O’Fahey says that among Americans who pursue graduate-level African studies many of them do so only because they have had personal experiences, such as a stint in the Peace Corps, that have acquainted them with African peoples and cultures. He believes the publicity generated by ISITA and its work may be fruitful in helping Americans see the connection between Islam and sub-Saharan Africa. In recent years, the public television documentary series by Harvard’s Dr. Henry Louis Gates Jr., “Wonders of the African World,” and Dr. Ali Mazrui, “The Africans: A Triple Heritage Series,” have highlighted the Islamic heritage of sub-Saharan Africa.
A number of scholars in African American studies have examined the connection between Islam and the African slaves who were brought to the Americas during the transatlantic slave trade. There are varying estimates, but scholars say that from 5 percent to 20 percent of the West Africans brought to the Americas were Muslims, and that many of them could read and write Arabic. A number of the American slave narratives preserved from the 18th and 19th centuries were written originally in Arabic, according to scholars.
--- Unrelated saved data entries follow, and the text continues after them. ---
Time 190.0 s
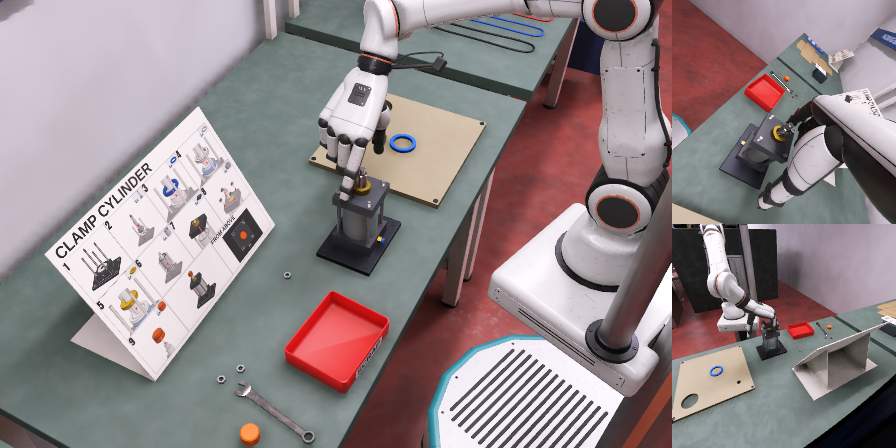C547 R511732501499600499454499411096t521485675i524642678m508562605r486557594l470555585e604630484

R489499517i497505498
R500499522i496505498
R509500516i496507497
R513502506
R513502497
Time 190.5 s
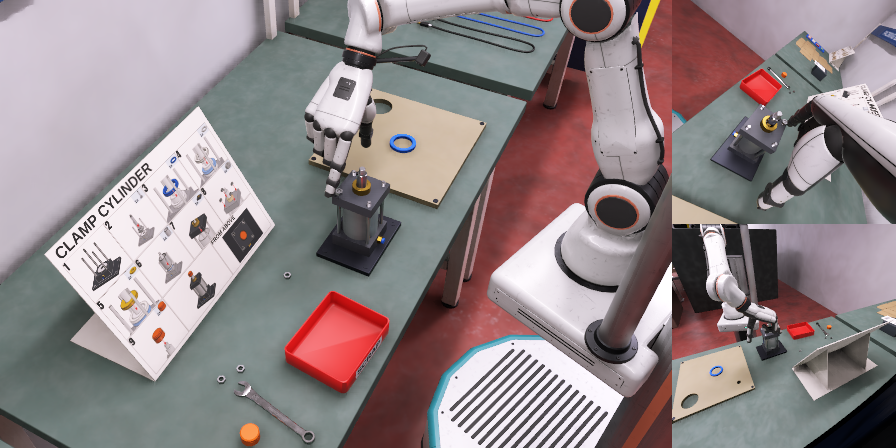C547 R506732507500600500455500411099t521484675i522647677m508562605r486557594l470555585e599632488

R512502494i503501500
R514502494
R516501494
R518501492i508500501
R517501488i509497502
African slaves, who attempted to keep their Islamic practices alive in the Americas, often came from the ranks of West Africa’s ruling class. Their religious and ethnic backgrounds could be traced to the Black Muslim empires of Mali and Ghana.

Exploring Race and Ethnicity
Some scholars interested in Black Africa’s Islamic legacy have found themselves drawn to exploring the interactions between Black Africans and fair-skinned North Africans and Middle Easterners over the centuries. Dr. Eve Powell, a history professor at the University of Georgia, says her specialization in the Middle East and North Africa grew out of her travels to Egypt after graduating from college and witnessing the interactions between dark-skinned Africans and light-skinned North Africans. The experience of seeing a dark-skinned friend from the Sudan harassed with racial slurs by Egyptians drove home the stark reality that the Islamic world had racial issues not unlike that of the United States.
“I came away from my experiences with an intellectual interest in race and ethnicity in North Africa and the Middle East,” says Powell, who is African American.
Since earning her doctorate in history, Powell has been researching and writing on Black slavery in the Middle East and colonial history in Egypt and the Sudan. Like any scholar who specializes in North Africa and the Middle East, Powell has had to master classical and modern Arabic. Though she doesn’t have an official affiliation with the African studies program at the University of Georgia, Powell hopes to draw undergraduates who take African studies courses into her courses so that they can learn about the connections between Black Africa and the Arab world. 
The willingness to write about race and ethnicity in the Middle East has generated some controversy between Powell and her colleagues in Middle Eastern studies, according to Powell. “I’ve gotten angry reactions from Arab scholars because they say I am wrongly imposing my view on race in my work,” she says.
Grinnell College’s Simawe says dialogue on race and slavery’s legacy in the Arab world has yet to flourish in the Middle East. “People don’t like to talk about (Muslim slavery). It’s the same here where Americans don’t like to talk about slavery in this country,” he says.
However, Simawe notes that in addition to scholars affiliated with American and European institutions North African scholars in Tunisia and Morocco have taken a highly active role in translating and interpreting Arabic language documents from sub-Saharan Africa. For his part, the Iraqi-born scholar, who has helped Hunwick translate Sudanic documents, is writing a book that compares the characterizations of Blacks in Arabic literature from the Middle East and Africa Sudan to characterizations of Blacks in American literature. As he sees it, the work of people, such as Hunwick, has inspired scholars like himself to cross cultural boundaries and interpret Africa with new insights.